Autre combat que le réalisateur prône activement avec les membres de l’AROPA – association romande de la production audiovisuelle – c’est celui face aux plateformes numériques. «Il faudrait que les canaux de diffusion type Netflix, UPC ou Swisscom TV soient obligés de réinvestir dans la production régionale, comme c’est déjà le cas dans certains pays, car ils se font beaucoup d’argent.» En France, Netflix et Amazon ont l’obligation d’investir 15 % de leur chiffre d’affaire dans la production locale ou européenne. Un chiffre qui devrait monter à 20-25%.  Pour Tristan Aymon, la Suisse doit se donner les moyens de générer sa propre culture cinématographique. «Sinon, on fera face à un réel appauvrissement. Et les produits anglo-saxons nous submergeront.»

Conscient que la diffusion dans une nation coupée en 4 langues complique la tâche, ce défenseur du 7ème art helvète insiste au nom de l’intégrité des artistes du terreau. «Même si c’est dur de fabriquer des films, c’est l’expérience la plus constructive que j’ai jamais ressentie!»
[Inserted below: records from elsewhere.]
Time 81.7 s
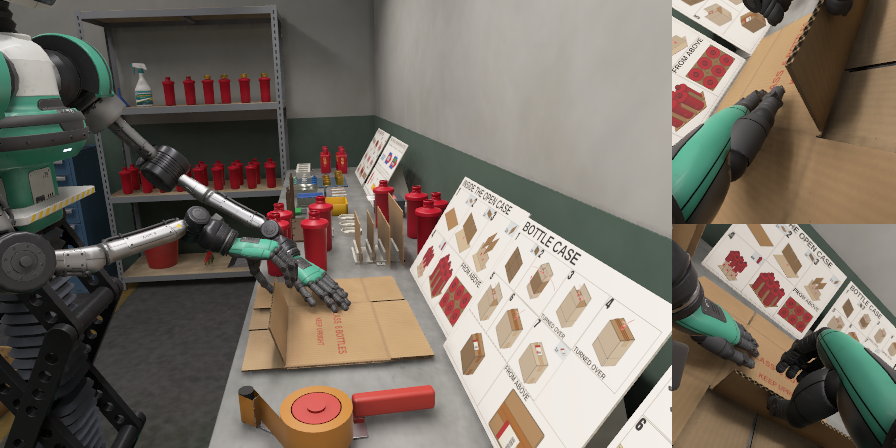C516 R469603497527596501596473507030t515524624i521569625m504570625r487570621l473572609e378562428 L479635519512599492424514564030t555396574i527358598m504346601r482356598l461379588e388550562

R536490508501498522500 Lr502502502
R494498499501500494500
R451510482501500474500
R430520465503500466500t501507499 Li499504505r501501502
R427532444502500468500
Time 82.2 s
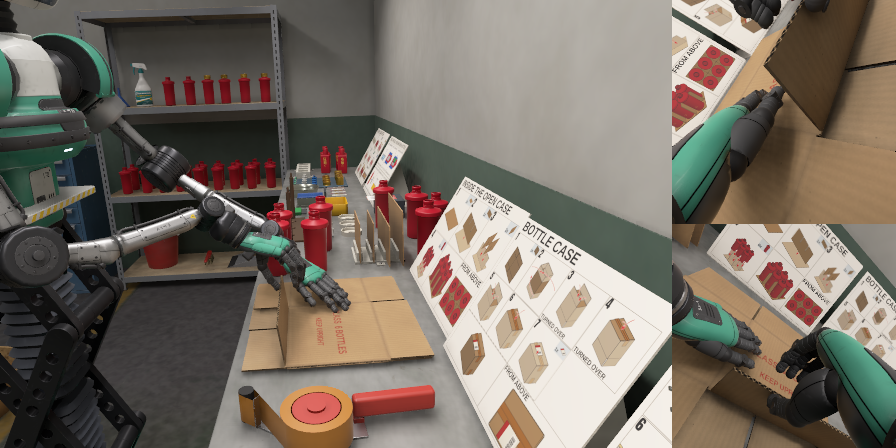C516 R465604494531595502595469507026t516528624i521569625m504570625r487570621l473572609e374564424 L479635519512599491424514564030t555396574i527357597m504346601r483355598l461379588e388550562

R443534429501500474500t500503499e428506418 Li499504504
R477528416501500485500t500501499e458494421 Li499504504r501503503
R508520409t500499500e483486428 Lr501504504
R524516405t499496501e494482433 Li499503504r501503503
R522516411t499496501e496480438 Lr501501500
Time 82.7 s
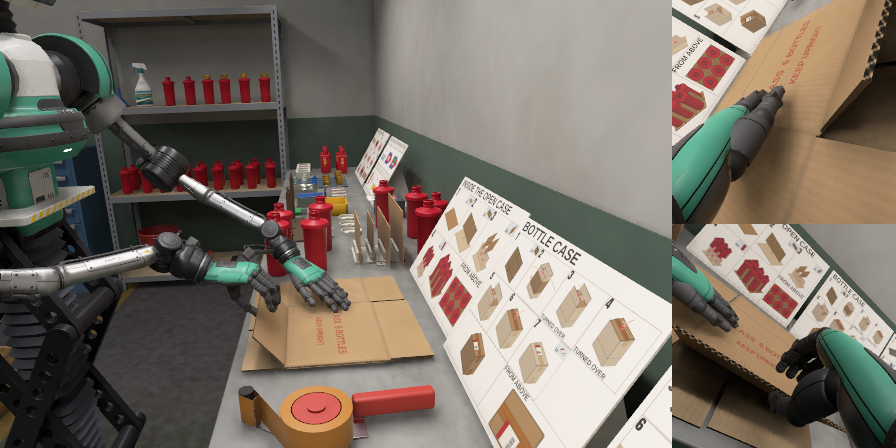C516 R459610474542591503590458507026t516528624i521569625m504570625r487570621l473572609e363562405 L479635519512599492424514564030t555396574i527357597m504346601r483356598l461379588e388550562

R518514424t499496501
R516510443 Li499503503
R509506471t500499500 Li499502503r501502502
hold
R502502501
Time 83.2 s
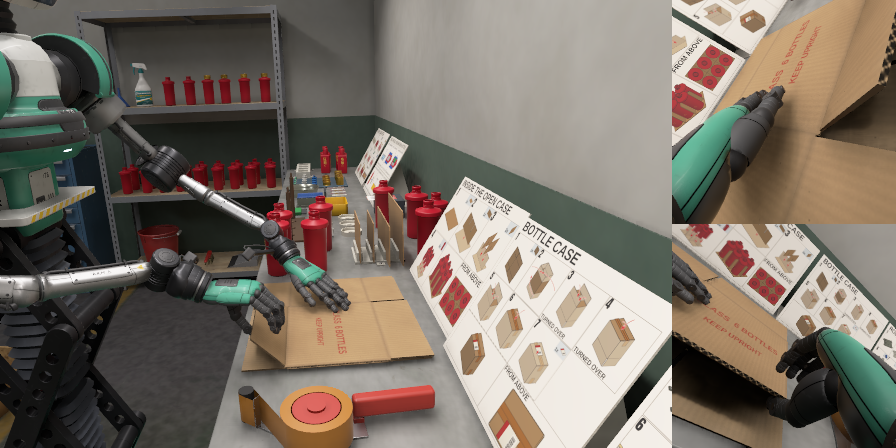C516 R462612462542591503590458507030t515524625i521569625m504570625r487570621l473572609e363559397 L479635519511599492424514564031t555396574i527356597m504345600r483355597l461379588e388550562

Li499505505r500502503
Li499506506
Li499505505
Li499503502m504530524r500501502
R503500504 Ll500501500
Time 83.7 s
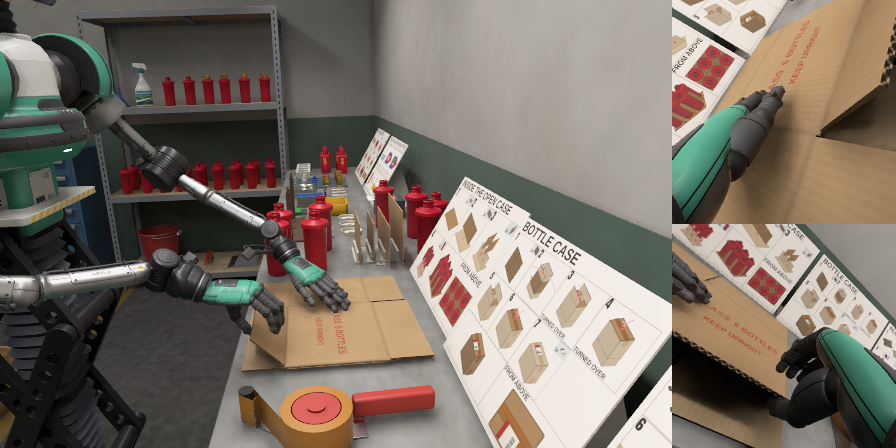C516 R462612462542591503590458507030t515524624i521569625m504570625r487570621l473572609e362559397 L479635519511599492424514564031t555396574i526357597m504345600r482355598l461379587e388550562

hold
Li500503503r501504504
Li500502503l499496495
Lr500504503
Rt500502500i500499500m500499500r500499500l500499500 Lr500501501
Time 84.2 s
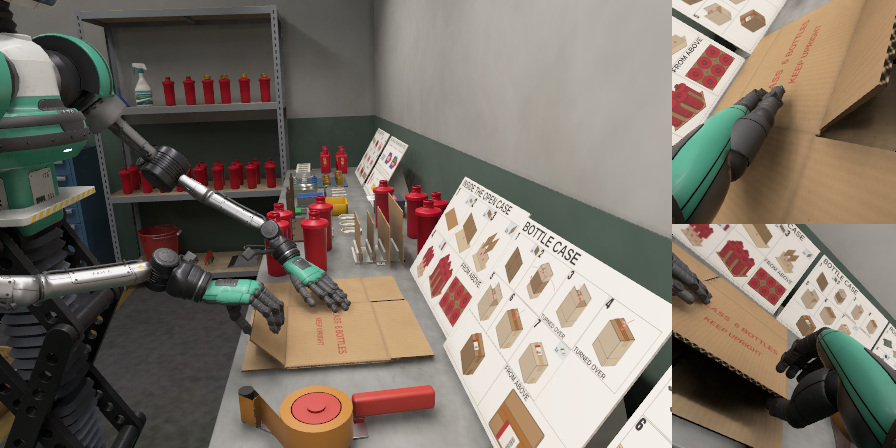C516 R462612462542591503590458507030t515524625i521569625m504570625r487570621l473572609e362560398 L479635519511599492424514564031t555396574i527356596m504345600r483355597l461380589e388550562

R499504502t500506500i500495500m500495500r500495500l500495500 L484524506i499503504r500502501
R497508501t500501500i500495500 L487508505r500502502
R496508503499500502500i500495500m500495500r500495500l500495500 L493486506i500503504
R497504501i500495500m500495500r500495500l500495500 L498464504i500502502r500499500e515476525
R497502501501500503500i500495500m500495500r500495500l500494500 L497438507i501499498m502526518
ECAL, le département cinéma en 2020

Année propédeudique:
10 étudiant.e.s

Filière Bachelor:
33 étudiant.e.s

Filière Master:
15 étudiant.e.s

Né en 1988, le département de cinéma est arrivé à un point de saturation en 2011. L’ECAL s’est donc inspirée de la Fémis à Paris, l’École nationale supérieure des métiers de l'image et du son. «On a décidé de proposer des spécialisations pour augmenter le nombre de techniciens du cinéma», explique Lionel Baier, réalisateur à la tête du département depuis dix-neuf ans. De nouvelles options ont émergé en écriture de scénario, montage, chef·fe opérateur·trice, ingénieur·e du son etc.